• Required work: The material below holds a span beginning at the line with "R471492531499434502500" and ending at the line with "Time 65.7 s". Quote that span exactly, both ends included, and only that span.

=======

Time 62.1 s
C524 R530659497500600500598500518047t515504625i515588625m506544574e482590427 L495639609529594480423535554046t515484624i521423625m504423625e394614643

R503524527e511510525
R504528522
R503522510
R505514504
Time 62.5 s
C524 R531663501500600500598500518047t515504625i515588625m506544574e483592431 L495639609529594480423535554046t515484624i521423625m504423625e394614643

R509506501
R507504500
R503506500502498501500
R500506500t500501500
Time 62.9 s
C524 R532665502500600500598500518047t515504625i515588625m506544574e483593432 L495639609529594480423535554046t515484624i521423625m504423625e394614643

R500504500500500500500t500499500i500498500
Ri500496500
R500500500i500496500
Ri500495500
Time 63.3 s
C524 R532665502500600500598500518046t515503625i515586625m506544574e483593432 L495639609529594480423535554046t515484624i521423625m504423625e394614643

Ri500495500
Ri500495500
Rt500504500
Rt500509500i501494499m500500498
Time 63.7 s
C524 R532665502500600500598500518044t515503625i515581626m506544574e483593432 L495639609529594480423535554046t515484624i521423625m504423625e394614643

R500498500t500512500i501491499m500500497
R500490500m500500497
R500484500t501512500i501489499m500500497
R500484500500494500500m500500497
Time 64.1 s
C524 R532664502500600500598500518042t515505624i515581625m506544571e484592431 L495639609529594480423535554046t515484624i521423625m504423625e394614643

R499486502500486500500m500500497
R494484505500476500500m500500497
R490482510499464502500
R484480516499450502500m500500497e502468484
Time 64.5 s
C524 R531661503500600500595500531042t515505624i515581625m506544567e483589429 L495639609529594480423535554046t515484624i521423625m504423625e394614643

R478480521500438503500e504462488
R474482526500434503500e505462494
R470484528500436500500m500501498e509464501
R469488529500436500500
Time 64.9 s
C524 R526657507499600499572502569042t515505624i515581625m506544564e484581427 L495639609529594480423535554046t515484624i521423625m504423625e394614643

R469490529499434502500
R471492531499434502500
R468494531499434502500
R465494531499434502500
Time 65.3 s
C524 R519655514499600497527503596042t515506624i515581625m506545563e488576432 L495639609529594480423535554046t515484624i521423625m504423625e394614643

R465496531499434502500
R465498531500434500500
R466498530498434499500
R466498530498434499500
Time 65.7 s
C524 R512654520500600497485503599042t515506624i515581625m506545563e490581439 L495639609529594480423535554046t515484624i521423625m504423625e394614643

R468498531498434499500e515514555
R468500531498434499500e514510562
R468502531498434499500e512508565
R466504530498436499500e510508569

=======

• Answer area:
R471492531499434502500
R468494531499434502500
R465494531499434502500
Time 65.3 s
C524 R519655514499600497527503596042t515506624i515581625m506545563e488576432 L495639609529594480423535554046t515484624i521423625m504423625e394614643

R465496531499434502500
R465498531500434500500
R466498530498434499500
R466498530498434499500
Time 65.7 s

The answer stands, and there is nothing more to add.